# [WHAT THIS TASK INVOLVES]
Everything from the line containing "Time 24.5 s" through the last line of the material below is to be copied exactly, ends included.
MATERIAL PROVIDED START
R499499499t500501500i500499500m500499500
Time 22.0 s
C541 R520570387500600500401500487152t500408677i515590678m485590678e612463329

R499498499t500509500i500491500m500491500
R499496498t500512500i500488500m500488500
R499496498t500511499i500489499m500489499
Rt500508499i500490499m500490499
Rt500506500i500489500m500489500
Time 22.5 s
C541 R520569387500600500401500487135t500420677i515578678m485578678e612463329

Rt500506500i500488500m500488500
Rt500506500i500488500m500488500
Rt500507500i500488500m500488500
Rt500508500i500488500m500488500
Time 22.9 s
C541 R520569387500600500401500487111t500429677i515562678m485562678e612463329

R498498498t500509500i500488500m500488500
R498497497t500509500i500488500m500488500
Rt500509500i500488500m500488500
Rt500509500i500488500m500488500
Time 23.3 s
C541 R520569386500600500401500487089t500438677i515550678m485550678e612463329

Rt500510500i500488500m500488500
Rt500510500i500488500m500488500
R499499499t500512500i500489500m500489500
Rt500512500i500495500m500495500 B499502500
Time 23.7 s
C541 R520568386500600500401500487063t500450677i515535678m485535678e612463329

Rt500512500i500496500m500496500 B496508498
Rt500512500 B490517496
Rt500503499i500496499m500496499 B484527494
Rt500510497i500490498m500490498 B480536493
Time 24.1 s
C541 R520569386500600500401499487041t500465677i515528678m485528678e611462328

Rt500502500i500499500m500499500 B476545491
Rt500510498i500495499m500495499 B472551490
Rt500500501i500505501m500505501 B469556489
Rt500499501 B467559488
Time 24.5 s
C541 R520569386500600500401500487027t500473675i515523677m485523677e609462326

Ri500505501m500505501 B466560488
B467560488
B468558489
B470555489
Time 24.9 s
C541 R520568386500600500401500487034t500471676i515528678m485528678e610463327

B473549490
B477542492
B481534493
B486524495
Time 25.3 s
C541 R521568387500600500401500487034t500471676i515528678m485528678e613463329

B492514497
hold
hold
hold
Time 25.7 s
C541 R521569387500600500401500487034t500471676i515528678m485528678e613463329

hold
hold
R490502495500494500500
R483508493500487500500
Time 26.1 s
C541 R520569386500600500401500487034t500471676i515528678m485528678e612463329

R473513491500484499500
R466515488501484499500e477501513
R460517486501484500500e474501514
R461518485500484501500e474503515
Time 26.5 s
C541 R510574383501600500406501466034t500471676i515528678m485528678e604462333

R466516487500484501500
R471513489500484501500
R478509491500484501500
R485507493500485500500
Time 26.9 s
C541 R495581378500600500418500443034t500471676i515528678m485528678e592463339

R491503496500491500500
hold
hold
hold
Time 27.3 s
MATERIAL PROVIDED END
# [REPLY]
Time 24.5 s
C541 R520569386500600500401500487027t500473675i515523677m485523677e609462326

Ri500505501m500505501 B466560488
B467560488
B468558489
B470555489
Time 24.9 s
C541 R520568386500600500401500487034t500471676i515528678m485528678e610463327

B473549490
B477542492
B481534493
B486524495
Time 25.3 s
C541 R521568387500600500401500487034t500471676i515528678m485528678e613463329

B492514497
hold
hold
hold
Time 25.7 s
C541 R521569387500600500401500487034t500471676i515528678m485528678e613463329

hold
hold
R490502495500494500500
R483508493500487500500
Time 26.1 s
C541 R520569386500600500401500487034t500471676i515528678m485528678e612463329

R473513491500484499500
R466515488501484499500e477501513
R460517486501484500500e474501514
R461518485500484501500e474503515
Time 26.5 s
C541 R510574383501600500406501466034t500471676i515528678m485528678e604462333

R466516487500484501500
R471513489500484501500
R478509491500484501500
R485507493500485500500
Time 26.9 s
C541 R495581378500600500418500443034t500471676i515528678m485528678e592463339

R491503496500491500500
hold
hold
hold
Time 27.3 s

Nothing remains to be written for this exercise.